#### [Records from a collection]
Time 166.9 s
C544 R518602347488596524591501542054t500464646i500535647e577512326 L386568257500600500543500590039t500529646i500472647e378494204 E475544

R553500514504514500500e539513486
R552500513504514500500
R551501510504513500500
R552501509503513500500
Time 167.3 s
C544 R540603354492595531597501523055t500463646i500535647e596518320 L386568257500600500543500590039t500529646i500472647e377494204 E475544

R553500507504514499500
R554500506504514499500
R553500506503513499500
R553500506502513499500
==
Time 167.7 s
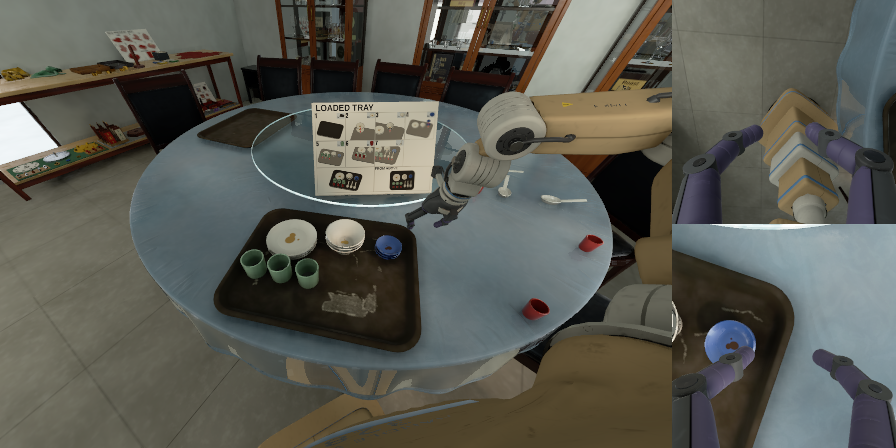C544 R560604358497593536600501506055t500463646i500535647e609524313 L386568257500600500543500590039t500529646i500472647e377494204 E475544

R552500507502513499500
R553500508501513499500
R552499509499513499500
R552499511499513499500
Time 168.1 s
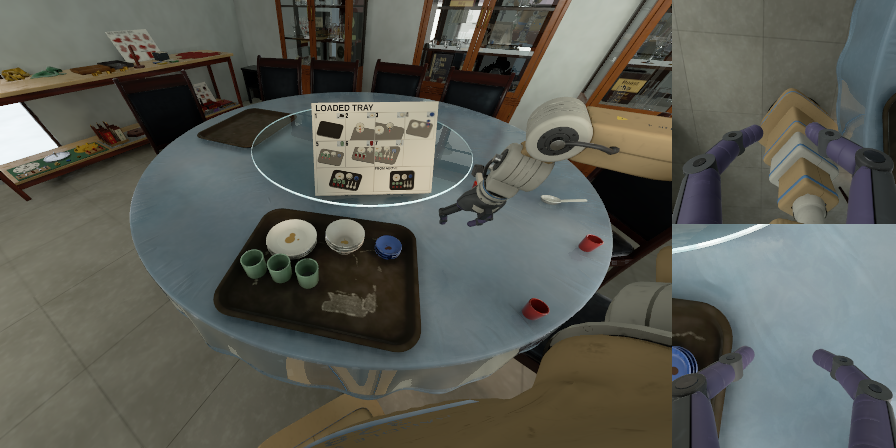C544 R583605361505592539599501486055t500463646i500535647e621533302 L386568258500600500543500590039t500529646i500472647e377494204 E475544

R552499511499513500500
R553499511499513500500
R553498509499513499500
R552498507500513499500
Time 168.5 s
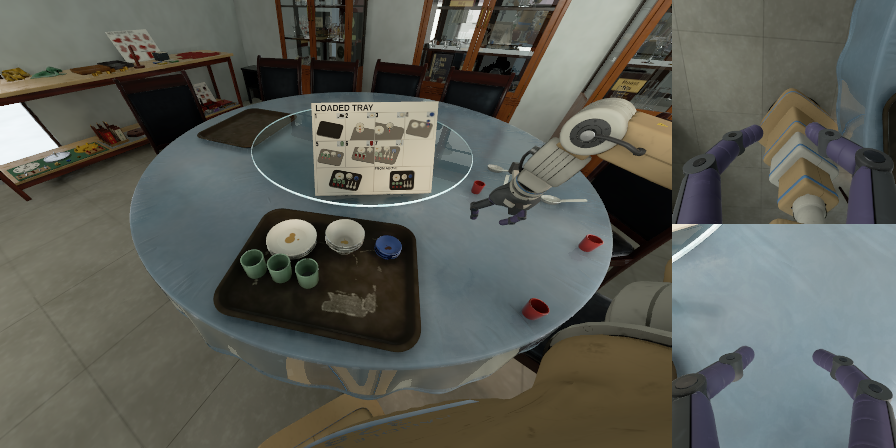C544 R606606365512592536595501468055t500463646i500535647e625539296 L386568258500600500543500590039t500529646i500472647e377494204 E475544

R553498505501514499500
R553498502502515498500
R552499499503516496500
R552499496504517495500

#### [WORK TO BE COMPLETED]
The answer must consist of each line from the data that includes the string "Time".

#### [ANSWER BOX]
Time 166.9 s
Time 167.3 s
Time 167.7 s
Time 168.1 s
Time 168.5 s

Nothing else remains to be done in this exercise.